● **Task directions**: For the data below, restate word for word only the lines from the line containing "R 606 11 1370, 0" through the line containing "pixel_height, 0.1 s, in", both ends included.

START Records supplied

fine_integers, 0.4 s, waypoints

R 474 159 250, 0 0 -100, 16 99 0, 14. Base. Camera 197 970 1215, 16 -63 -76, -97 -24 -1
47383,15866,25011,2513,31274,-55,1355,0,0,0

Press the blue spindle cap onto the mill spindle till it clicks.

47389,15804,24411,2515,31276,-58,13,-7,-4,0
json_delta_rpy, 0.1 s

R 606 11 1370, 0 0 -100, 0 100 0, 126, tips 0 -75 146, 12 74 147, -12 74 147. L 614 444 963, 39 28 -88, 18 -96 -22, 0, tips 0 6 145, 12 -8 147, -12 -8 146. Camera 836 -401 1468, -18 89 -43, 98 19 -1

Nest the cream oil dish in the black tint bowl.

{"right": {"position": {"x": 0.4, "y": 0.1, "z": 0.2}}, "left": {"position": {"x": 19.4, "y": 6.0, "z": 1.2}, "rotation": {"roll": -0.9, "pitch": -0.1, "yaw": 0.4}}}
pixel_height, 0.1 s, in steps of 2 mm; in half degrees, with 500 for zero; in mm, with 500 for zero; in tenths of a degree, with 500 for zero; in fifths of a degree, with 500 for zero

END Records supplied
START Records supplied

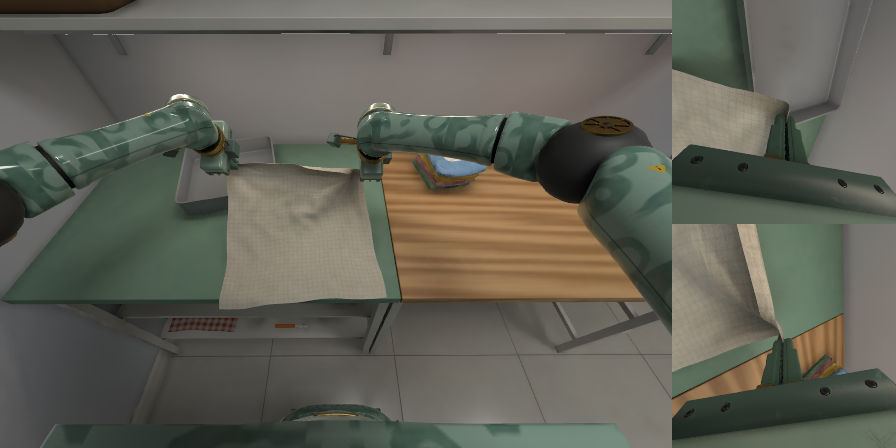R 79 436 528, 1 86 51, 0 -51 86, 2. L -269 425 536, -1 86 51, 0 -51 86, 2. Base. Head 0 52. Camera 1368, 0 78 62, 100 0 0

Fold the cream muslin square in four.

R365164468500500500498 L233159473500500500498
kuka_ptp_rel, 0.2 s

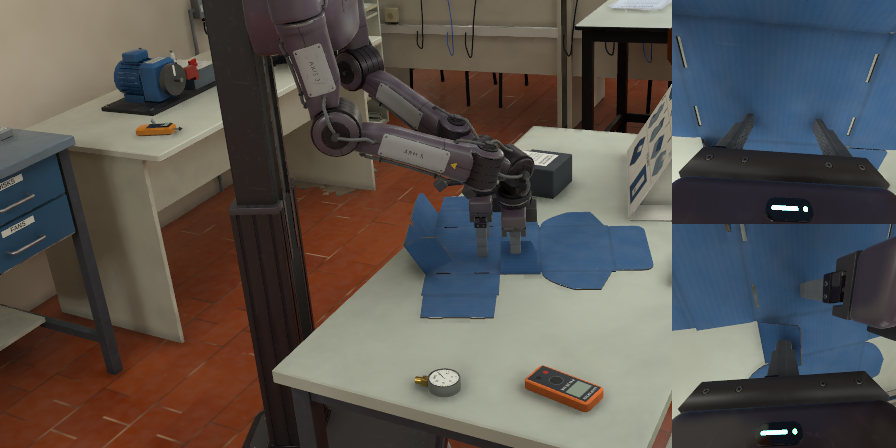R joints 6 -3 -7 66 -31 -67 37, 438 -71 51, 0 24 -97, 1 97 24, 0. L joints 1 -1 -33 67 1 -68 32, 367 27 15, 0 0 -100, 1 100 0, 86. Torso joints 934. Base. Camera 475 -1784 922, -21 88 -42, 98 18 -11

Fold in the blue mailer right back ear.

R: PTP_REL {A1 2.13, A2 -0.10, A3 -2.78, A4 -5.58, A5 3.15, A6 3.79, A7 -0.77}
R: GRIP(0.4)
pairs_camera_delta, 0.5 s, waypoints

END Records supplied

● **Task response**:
R 606 11 1370, 0 0 -100, 0 100 0, 126, tips 0 -75 146, 12 74 147, -12 74 147. L 614 444 963, 39 28 -88, 18 -96 -22, 0, tips 0 6 145, 12 -8 147, -12 -8 146. Camera 836 -401 1468, -18 89 -43, 98 19 -1

Nest the cream oil dish in the black tint bowl.

{"right": {"position": {"x": 0.4, "y": 0.1, "z": 0.2}}, "left": {"position": {"x": 19.4, "y": 6.0, "z": 1.2}, "rotation": {"roll": -0.9, "pitch": -0.1, "yaw": 0.4}}}
pixel_height, 0.1 s, in steps of 2 mm; in half degrees, with 500 for zero; in mm, with 500 for zero; in tenths of a degree, with 500 for zero; in fifths of a degree, with 500 for zero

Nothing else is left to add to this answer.